Hi There,
I've been toying around with the code of rsync on and off for a while,
and I had a thought that I would like some comments on. Its to do with
very large files and disk space.
One of the common uses of rsync is to use it as a backup program. A
client connects to the rsync server, and sends over any changed files.
If the client has very large files that have changed marginally, then
rsync efficiently only sends the changed bits.
On the server side, one may have it set up to create 'snapshots' of the
existing data there by hardlinking that data to another directory
periodically. Theres plenty of documentation on the web how to do this
so I won't go into it further.
This is very effective and uses quite little disk space since a file
that does not change effectively doesn't take up any more disk space
(not much more anyway), even if it exists now in many snapshots.
One place where this falls down is if the file is very large. Lets say
the file, whatever it is, is a 10Gb file, and that some small amount of
data changes in it. This is efficiently sent accross by rsync, BUT the
rsync server side will correctly break the hard-link and create a new
file with the changed bits. This means, if even 1 byte of that 10Gb file
changes, you now have to store that whole file again.
I won't get into the whole issue of why one would have big files etc...
I see it all the time, especially in the Microsoft world, with Outlook
PST files, and Microsoft Exchange Database files.

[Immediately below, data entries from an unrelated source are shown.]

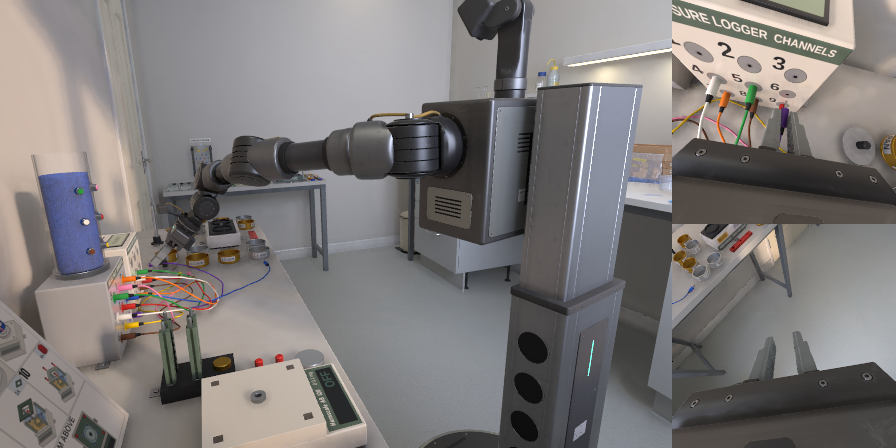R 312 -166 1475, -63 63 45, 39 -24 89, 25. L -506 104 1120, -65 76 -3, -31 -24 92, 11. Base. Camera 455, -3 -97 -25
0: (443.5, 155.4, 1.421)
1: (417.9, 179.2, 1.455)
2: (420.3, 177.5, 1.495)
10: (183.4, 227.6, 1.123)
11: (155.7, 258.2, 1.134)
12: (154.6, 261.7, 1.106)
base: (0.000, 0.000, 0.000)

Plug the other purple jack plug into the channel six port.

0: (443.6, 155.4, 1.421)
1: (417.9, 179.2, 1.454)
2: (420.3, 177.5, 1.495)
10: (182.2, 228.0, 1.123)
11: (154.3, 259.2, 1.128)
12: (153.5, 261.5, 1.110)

What my thoughts were is that if the server could transparently break a
large file into chunks and store them that way, then one can still make
use of hard-links efficiently.
For example, going back to a 10Gb Exchange Database file, its likely not
going to change too much during use. So if the server stored the huge
clumsy 'priv1.edb' as:
.priv1.edb._somemagicstring_.1
.priv1.edb._somemagicstring_.2
etc...
and intelligently only broke the 'hard-links' of the bits that actually
change, then it all works well. One could have an option to enable this
for files bigger than a certain size, and break them into specific sized
chunks.
One could quite rightly argue that this changes rsync from a tool that
synchronizes data between places to a dedicated backup tool (as the two
sides will now have physically different data), however I could see it
being useful, especially since it wouldn't need changes on the client
side as the server still presents it as just one file.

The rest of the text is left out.